The US markets ended higher on Thursday on hopes that Omicron may not severely impact economic recovery and continued dip in jobless claims. Asian markets are trading mostly in red on Friday as investors continue to monitor the situation surrounding the omicron Covid variant.

Back home, Key benchmark indices extended previous session’s rally to close at day's high and up over a percent on Thursday, backed by strong buying interest across sectors despite largely negative cues from global peers amid fears about the new Omicron variant. The broader markets also closed higher. After a flat start, key gauges picked up pace, as sentiments got a boost with data showing that India's merchandise exports in November rose by 26.49 per cent to $29.88 billion on account of healthy growth in sectors such as engineering, petroleum, chemicals and marine products.
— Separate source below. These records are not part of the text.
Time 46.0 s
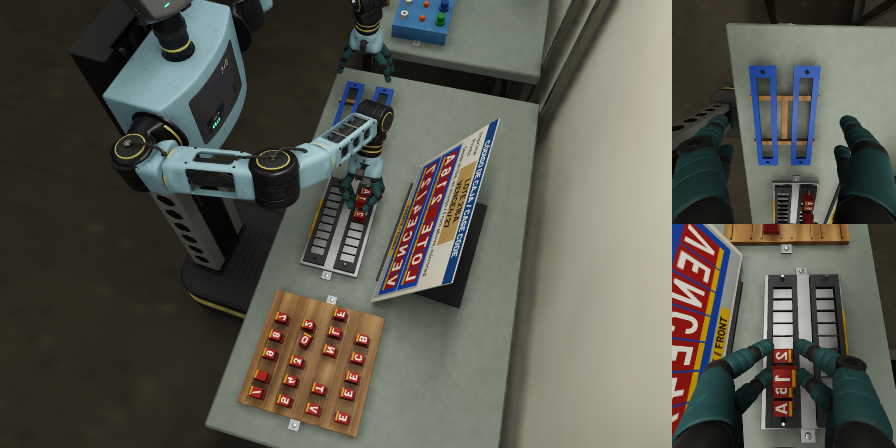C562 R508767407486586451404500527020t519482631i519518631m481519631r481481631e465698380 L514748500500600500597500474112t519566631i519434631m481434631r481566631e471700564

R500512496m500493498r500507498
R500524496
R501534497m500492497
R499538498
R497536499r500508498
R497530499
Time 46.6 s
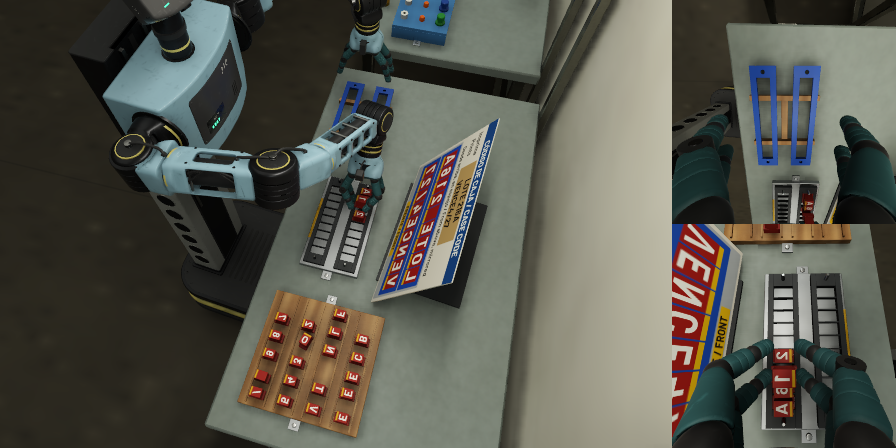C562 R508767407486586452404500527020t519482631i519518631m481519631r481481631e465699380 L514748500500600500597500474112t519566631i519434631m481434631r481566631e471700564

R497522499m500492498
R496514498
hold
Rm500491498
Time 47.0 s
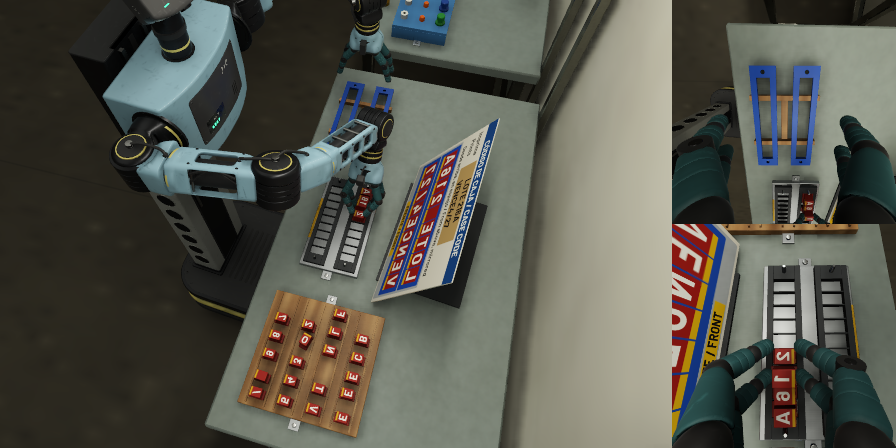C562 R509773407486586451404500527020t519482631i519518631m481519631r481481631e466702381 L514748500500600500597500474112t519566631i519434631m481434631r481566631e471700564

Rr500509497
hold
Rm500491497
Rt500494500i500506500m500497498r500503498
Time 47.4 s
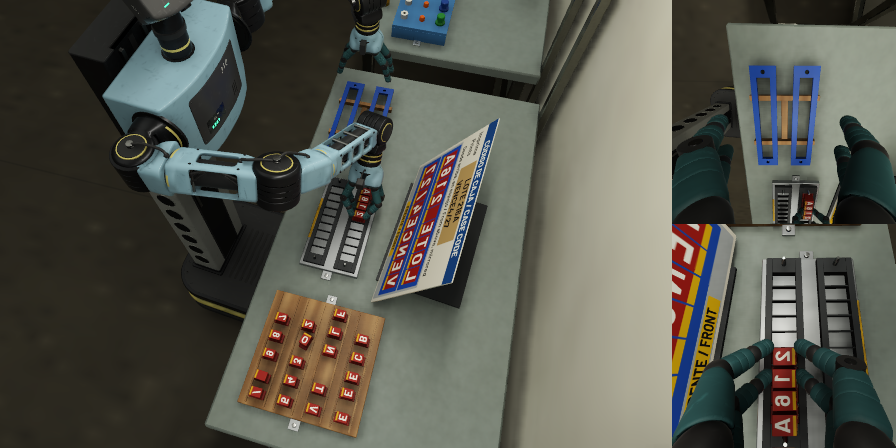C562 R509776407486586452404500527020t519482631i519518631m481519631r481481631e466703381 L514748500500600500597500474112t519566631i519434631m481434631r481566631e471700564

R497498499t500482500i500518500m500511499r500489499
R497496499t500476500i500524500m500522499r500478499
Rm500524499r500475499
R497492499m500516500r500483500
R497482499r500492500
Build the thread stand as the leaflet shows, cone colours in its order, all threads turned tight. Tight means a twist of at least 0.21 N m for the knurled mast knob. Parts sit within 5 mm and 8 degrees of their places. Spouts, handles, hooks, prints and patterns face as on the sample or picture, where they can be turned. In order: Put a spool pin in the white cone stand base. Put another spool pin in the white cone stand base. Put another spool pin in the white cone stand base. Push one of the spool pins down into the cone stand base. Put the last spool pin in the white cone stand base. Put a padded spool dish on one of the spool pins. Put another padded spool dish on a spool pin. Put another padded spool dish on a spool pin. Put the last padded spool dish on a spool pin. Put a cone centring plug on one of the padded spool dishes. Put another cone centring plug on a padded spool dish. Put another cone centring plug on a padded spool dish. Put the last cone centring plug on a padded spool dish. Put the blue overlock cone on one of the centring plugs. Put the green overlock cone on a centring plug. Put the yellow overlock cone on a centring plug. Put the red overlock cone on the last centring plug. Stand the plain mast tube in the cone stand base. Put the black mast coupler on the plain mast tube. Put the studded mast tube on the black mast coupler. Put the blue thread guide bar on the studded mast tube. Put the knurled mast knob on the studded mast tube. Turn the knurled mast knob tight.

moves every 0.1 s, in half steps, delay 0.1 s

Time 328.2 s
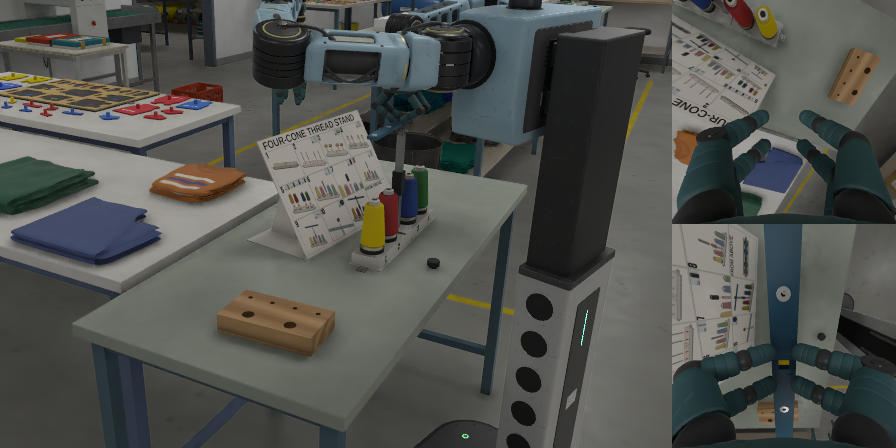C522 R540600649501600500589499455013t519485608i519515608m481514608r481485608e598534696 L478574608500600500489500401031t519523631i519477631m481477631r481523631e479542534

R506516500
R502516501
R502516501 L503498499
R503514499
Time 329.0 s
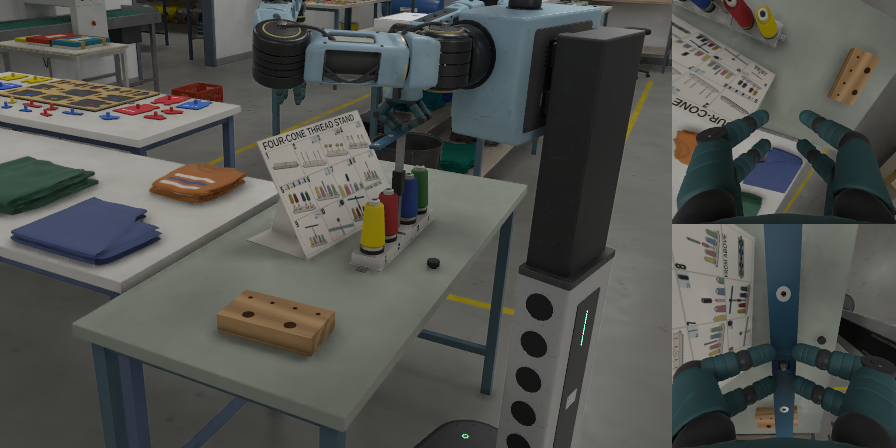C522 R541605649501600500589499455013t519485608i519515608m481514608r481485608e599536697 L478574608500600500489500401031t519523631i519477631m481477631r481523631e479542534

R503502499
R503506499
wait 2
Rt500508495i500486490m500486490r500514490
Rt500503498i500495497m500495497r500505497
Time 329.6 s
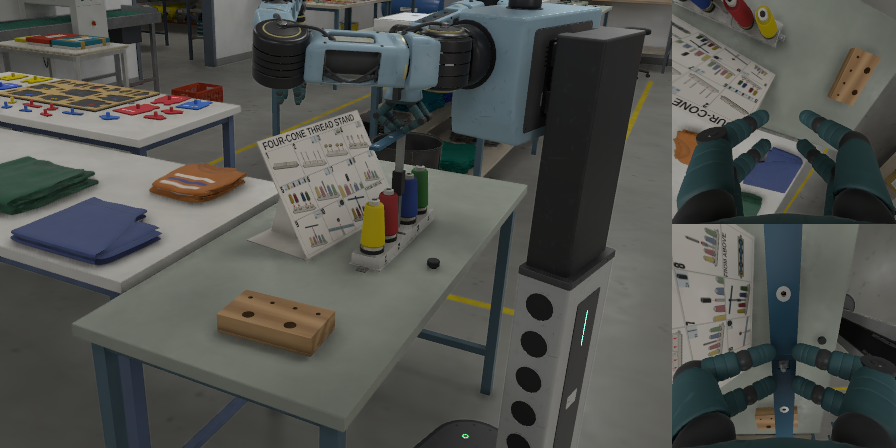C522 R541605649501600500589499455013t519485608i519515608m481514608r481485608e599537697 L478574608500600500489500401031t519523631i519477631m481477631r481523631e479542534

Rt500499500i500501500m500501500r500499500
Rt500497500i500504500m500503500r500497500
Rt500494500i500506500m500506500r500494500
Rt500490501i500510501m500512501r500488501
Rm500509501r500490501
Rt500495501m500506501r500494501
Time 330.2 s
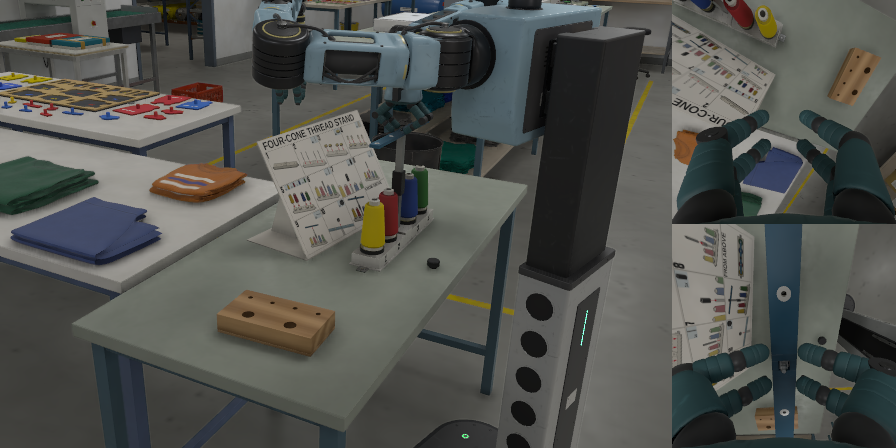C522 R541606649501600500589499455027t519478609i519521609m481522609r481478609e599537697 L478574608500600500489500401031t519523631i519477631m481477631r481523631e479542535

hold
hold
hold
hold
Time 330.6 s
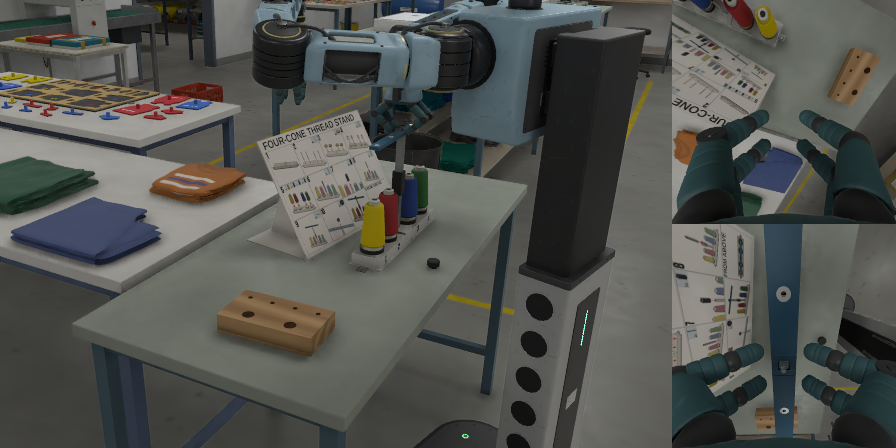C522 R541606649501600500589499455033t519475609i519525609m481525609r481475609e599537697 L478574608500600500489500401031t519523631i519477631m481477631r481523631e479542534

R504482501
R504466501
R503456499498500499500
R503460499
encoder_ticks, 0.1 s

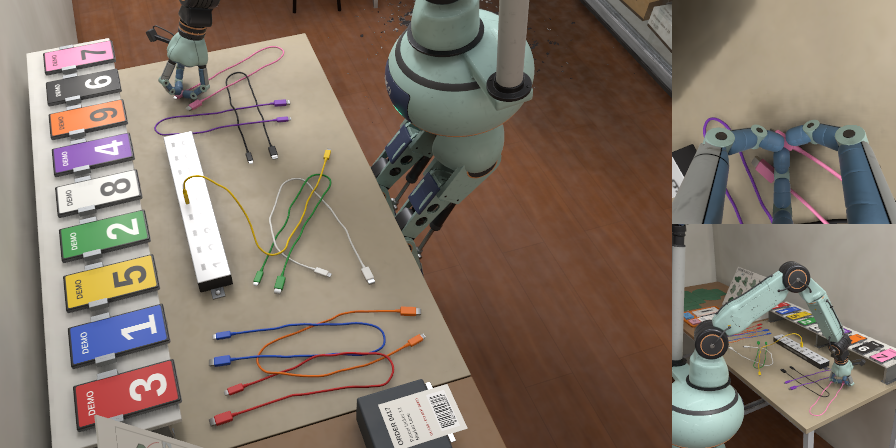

Sentiments remained up-beat with Union Minister for Electronics and Information Technology Ashwini Vaishnaw’s statement that the government is keen to make India a $250 billion electronic manufacturing hub in the next five years. He also expressed happiness over the electronics manufacturing industry assuring $300 billion revenue by 2025-26. Markets continued to trade with strength in second half of the session, as traders remain energized as the PHD Chamber of Commerce and Industry (PHDCCI) has suggested the rationalisation of direct and indirect tax rates, with an aim to boost consumption in the economy and enhance the tax base. PHDCCI President Pradeep Multani said refuelling of consumption demand should be the theme of the Budget to have a multiplier effect on production possibilities, private investments and employment creation in the country. Market participants overlooked the Reserve Bank of India (RBI) stating the combined debt-to-GDP ratio of states is expected to remain at 31 per cent by end-March 2022 which is worryingly higher than the target of 20 per cent to be achieved by 2022-23. Traders also took a note of Moody’s Investors Service’s statement that the economic impact of the Omicron variant of COVID-19 on emerging economies will depend on a mix of government restrictions, public comfort with social interactions, and capacity of governments and central banks to provide additional policy support to the private sector. Finally, the BSE Sensex rose 776.50 points or 1.35% to 58,461.29 and the CNX Nifty was up by 234.75 points or 1.37% to 17,401.65.